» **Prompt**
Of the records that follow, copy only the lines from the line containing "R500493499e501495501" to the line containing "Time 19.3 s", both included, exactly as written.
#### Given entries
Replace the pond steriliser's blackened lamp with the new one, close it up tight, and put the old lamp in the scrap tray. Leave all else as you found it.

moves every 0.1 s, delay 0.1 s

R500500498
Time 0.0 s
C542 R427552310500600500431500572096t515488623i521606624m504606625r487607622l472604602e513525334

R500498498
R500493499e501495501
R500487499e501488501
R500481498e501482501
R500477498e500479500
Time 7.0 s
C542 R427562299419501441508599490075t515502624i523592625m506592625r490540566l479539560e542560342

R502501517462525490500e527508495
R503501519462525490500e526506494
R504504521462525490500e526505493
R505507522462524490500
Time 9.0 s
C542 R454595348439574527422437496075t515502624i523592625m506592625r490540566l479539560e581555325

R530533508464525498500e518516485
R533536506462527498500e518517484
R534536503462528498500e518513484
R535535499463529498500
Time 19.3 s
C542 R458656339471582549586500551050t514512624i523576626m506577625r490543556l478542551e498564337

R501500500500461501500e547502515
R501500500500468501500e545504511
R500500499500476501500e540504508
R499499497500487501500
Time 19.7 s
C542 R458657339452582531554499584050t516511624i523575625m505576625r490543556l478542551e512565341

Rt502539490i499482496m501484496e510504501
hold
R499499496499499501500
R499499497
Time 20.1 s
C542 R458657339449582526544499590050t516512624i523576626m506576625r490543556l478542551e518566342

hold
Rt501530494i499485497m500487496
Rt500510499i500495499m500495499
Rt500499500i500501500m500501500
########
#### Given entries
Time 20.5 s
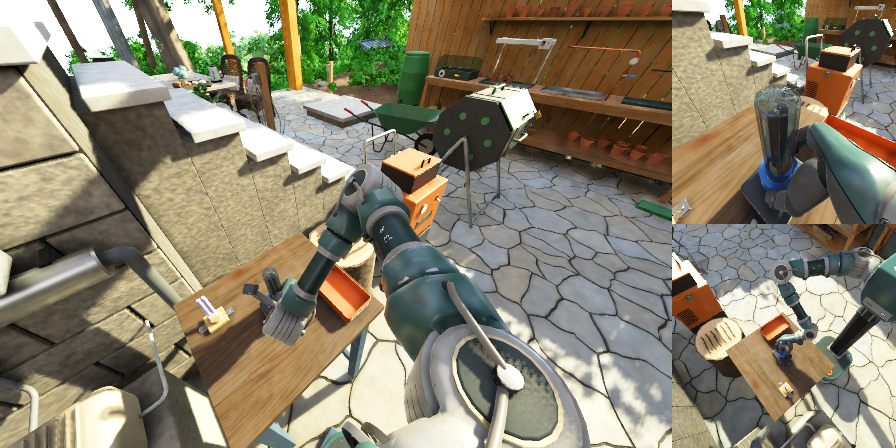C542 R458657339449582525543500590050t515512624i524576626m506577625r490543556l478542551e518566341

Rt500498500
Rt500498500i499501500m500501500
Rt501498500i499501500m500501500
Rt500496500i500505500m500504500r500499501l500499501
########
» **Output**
R500493499e501495501
R500487499e501488501
R500481498e501482501
R500477498e500479500
Time 7.0 s
C542 R427562299419501441508599490075t515502624i523592625m506592625r490540566l479539560e542560342

R502501517462525490500e527508495
R503501519462525490500e526506494
R504504521462525490500e526505493
R505507522462524490500
Time 9.0 s
C542 R454595348439574527422437496075t515502624i523592625m506592625r490540566l479539560e581555325

R530533508464525498500e518516485
R533536506462527498500e518517484
R534536503462528498500e518513484
R535535499463529498500
Time 19.3 s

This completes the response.